Visitors will see the original Roman instruments displayed alongside some of the modern replicas, and learn about how they were used in the Roman period. Some replicas are also available to be handled and played, with additional sound recordings providing an evocative illustration of the sounds of Roman Egyptian life.

These sound recordings were created using computer software that mimics the acoustic qualities of specific interior and exterior spaces. Information on Roman buildings from archaeological excavations in Egypt has been used to allow us to hear the sounds of the instruments as though they were being played within these ancient spaces. Further evidence from ancient sources, such as musical texts from papyri documents, has allowed authentic tunes, rhythms and scales to be replicated. See below for a preview of one of the replica sets of cymbals (based on UC35798) played with one hand in the Paeonic 5/8 rhythm!
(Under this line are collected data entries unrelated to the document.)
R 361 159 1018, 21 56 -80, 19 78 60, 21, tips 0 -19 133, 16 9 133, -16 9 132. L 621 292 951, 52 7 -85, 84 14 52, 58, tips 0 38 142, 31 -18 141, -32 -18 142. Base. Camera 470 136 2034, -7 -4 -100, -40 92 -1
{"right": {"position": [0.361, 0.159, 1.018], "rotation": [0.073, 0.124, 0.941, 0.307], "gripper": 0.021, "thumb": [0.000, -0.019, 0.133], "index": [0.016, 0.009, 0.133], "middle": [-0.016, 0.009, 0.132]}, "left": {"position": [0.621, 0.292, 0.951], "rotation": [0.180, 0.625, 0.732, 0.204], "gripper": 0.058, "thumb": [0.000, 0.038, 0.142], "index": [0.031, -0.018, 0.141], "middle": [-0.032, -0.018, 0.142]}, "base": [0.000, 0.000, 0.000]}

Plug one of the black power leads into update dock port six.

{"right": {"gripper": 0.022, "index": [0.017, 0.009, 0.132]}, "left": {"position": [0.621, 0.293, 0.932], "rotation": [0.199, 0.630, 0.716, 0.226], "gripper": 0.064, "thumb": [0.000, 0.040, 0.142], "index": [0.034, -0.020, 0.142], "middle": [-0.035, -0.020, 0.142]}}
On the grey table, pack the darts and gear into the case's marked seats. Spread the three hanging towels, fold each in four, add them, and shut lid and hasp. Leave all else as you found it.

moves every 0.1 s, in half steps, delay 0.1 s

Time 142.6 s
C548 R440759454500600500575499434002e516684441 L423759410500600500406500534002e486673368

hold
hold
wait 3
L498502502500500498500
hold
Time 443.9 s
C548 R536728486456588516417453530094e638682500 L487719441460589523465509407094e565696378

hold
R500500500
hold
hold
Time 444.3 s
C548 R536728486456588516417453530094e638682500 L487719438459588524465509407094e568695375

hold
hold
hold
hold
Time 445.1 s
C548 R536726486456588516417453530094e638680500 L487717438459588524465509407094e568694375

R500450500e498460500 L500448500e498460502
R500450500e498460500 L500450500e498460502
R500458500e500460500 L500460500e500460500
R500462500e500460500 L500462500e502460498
A lot of work has gone into the production of this exhibition from writing text for information panels (and making sure it is the correct length to fit the space!), to selecting which artefacts would be best to display (taking into account factors such as their state of preservation), to programming the computers with sound clips via a user-friendly interface. We also sourced an Arabic translator to ensure that non-English speaking visitors could benefit from the display. We are thus incredibly excited to share this event with you!
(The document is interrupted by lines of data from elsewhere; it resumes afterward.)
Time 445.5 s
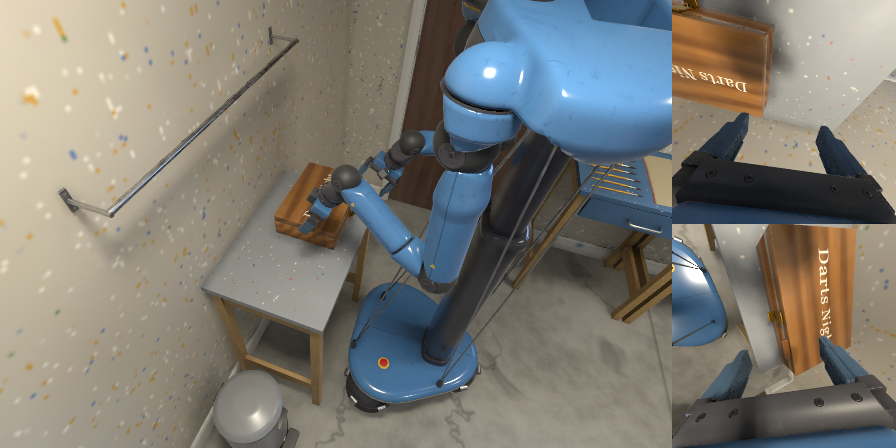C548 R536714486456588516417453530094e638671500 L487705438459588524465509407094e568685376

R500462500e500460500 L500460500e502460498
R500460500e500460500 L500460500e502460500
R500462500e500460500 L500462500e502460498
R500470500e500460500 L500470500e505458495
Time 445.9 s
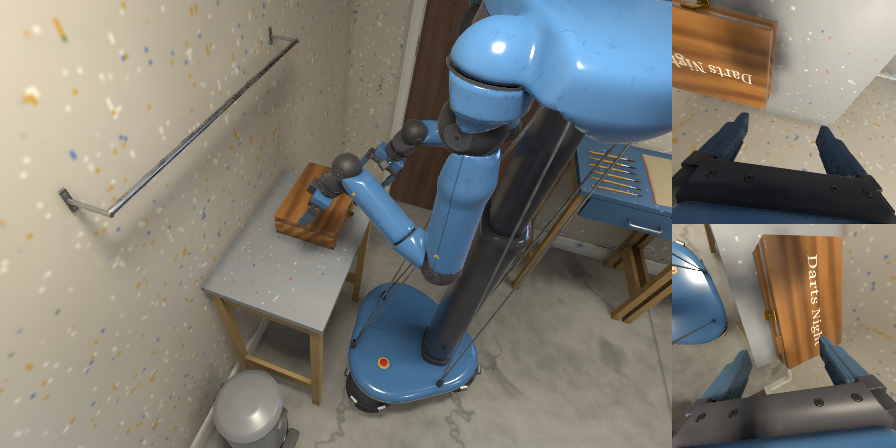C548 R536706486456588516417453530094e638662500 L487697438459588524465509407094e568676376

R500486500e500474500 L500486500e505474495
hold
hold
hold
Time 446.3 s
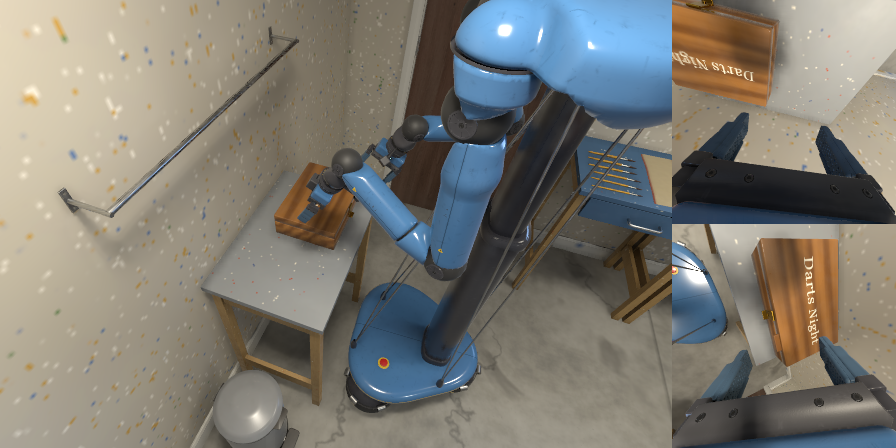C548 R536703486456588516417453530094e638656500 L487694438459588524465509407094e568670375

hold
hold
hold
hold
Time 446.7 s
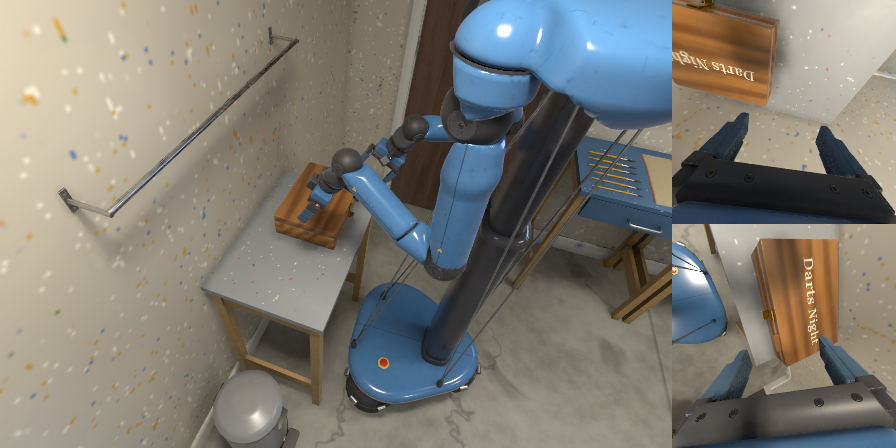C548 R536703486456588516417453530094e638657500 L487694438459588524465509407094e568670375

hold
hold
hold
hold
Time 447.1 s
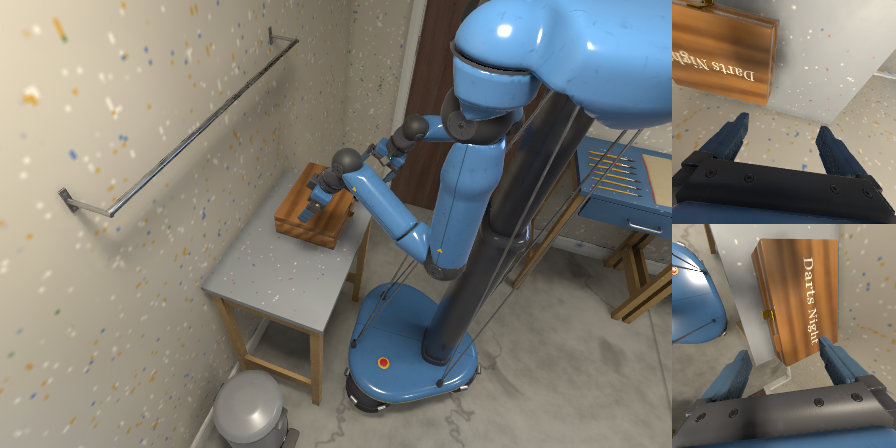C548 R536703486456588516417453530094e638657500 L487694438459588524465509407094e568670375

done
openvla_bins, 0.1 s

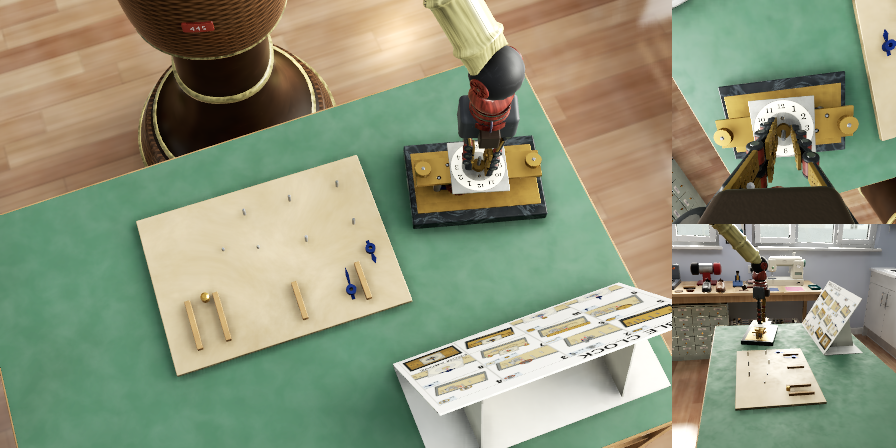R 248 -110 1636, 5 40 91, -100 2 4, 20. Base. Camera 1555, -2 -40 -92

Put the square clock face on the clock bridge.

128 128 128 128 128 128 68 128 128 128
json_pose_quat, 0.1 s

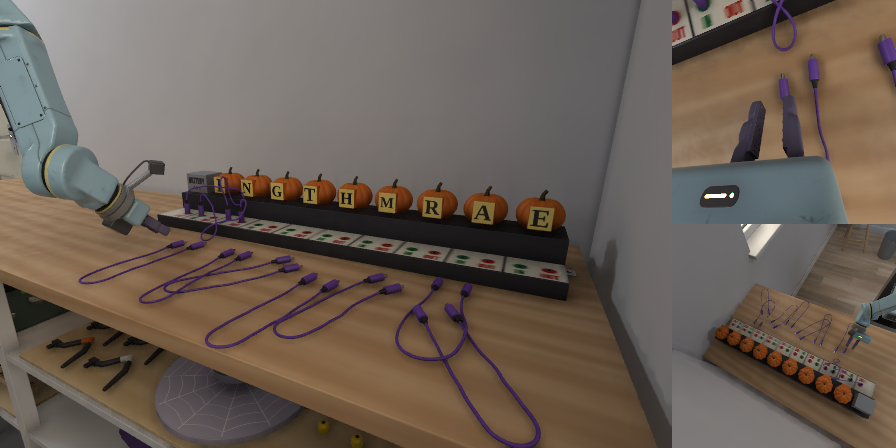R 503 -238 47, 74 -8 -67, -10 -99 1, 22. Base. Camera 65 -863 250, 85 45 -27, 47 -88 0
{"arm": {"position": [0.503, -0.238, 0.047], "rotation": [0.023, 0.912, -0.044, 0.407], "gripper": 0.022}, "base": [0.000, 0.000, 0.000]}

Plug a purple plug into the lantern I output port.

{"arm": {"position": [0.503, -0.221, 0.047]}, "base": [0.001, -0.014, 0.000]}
The 3D printed panpipes which will feature in the exhibition alongside their original Roman counterpart. Photo: Jo Stoner.
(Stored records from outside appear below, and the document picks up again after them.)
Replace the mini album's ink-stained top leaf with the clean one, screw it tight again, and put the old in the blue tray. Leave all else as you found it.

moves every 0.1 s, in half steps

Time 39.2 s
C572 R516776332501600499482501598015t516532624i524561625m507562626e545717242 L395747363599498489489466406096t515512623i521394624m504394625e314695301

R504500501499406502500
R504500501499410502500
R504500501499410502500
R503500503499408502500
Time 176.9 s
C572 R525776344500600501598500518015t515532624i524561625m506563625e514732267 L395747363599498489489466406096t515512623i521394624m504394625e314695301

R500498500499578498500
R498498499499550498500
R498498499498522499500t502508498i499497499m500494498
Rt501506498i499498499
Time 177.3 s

Finally there will be a series of public workshops based around our replica instruments aimed at both families and the general public to accompany the exhibition – please see here for further details. These workshops provide an opportunity to try out the full range of replica objects, hear live demonstrations, and learn how to play some ancient rhythms. A Key Stage 2 schools-pack with additional materials will also be available to download from the Petrie Museum website.

The exhibition is located in the pottery gallery of the Petrie Museum – further information including opening hours and the museum’s location can be found here.

The metal replicas

We now nearly have a full set of project replicas! All the replica metal cymbals and bells have now been finished by Justin Richardson and we are ready for the next stage of research.

The full set of metal replica instruments. (Photo: Jo Stoner)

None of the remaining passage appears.